As bearing operational conditions vary depending on devices in which bearings are mounted, different performances are demanded of bearings. Normally, two or more bearings are used on one shaft.
In many cases, in order to locate shaft positions in the axial direction, one bearing is mounted on the fixed side first, then the other bearing is mounted on the free side.
Table 4-1 Bearings on fixed and free sides
Recommended bearing type
Fixed side bearing
This bearing determines shaft axial position.
This bearing can accommodate both radial and axial loads.

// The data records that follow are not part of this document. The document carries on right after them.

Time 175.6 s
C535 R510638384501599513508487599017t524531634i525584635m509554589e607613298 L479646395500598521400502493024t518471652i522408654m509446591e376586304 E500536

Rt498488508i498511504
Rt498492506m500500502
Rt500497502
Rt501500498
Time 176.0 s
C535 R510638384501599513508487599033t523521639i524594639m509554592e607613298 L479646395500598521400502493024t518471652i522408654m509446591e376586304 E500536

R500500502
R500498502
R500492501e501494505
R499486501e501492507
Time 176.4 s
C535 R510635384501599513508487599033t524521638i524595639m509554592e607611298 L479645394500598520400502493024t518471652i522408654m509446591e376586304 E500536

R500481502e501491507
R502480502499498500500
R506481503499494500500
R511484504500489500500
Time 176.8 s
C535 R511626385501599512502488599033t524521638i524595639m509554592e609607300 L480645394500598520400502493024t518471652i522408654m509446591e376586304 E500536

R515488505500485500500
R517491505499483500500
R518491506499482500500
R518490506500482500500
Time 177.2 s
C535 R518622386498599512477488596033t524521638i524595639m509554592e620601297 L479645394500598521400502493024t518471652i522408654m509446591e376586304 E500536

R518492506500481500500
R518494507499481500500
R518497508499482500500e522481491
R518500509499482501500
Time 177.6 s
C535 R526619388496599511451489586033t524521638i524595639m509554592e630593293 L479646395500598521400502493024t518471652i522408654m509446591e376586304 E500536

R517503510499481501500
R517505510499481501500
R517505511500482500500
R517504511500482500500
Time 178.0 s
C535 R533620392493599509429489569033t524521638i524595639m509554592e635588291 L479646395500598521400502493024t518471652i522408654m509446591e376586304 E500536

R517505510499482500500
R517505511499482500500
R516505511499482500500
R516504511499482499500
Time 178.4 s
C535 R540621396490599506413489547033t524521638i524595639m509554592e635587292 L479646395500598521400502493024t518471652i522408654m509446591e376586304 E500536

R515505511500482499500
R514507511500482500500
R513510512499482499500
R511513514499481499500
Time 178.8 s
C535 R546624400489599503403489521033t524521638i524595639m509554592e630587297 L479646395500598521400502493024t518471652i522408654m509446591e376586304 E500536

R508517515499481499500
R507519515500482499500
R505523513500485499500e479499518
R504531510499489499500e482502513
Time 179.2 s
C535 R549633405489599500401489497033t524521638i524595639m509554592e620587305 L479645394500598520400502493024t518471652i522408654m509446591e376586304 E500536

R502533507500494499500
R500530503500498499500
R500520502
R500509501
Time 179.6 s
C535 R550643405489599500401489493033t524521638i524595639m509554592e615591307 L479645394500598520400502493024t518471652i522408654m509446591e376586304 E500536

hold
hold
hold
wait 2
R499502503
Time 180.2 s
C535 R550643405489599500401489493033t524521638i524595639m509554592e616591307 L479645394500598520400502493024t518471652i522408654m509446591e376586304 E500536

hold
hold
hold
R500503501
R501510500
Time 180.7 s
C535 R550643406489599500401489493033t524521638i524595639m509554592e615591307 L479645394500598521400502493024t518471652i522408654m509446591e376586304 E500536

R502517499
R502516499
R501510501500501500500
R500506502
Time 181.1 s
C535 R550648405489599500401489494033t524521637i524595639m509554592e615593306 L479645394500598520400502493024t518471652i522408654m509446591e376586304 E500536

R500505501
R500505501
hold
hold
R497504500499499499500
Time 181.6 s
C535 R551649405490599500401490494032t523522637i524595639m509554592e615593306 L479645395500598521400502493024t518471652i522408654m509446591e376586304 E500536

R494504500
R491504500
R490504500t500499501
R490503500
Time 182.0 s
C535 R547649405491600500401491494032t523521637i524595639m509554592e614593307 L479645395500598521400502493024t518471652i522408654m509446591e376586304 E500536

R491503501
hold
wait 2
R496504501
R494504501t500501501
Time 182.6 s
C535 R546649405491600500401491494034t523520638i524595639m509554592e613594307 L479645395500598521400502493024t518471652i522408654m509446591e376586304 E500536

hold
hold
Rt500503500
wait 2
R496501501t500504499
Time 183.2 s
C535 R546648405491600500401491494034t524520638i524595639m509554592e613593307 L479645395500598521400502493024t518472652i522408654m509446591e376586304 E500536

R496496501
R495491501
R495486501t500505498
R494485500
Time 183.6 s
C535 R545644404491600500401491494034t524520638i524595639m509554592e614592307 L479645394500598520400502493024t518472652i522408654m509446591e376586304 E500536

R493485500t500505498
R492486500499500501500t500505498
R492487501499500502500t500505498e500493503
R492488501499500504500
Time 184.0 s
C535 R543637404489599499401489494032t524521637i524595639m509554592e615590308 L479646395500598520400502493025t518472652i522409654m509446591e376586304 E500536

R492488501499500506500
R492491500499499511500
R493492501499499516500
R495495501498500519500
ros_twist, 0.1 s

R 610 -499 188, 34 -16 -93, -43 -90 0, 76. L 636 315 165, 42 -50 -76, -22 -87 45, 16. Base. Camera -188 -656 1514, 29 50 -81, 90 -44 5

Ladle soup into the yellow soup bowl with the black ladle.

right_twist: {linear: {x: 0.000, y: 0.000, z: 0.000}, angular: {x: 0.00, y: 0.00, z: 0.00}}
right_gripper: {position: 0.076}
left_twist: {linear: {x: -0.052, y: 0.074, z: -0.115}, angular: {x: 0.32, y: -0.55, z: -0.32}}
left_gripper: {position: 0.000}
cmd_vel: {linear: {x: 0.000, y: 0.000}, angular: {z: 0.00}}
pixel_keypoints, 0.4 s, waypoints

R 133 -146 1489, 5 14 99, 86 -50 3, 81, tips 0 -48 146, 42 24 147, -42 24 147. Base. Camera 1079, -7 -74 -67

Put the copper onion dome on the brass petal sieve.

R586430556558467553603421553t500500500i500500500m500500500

Since axial load in both directions is imposed on this bearing, strength must be considered in selecting the bearing for this side.
Deep groove ball bearing Matched pair or stack angular contact ball bearing Double-row angular contact ball bearing Self-aligning ball bearing Cylindrical roller bearing with rib (NUP and NH types) Double-row tapered roller bearing Spherical roller bearing
Free side bearing
This bearing is employed to compensate for expansion or shrinkage caused by operating temperature change and to allow ajustment of bearing position.
Bearings which accommodate radial load only and whose inner and outer rings are separable are recommended as free side bearings.
In general, if non-separable bearings are used on free side, clearance fit is provided between outer ring and housing to compensate for shaft movement through bearings. In some cases, clearance fit between shaft and inner ring is utilized.
Separable types Cylindrical roller bearing (NU and N types) Needle roller bearing (NA type, etc.)
When bearing intervals are short and shaft shrinkage does not greatly affect bearing operation, a pair of angular contact ball bearings or tapered roller bearings is used in paired mounting to accommodate axial load.
After mounting, the axial clearance is adjusted using nuts or shims.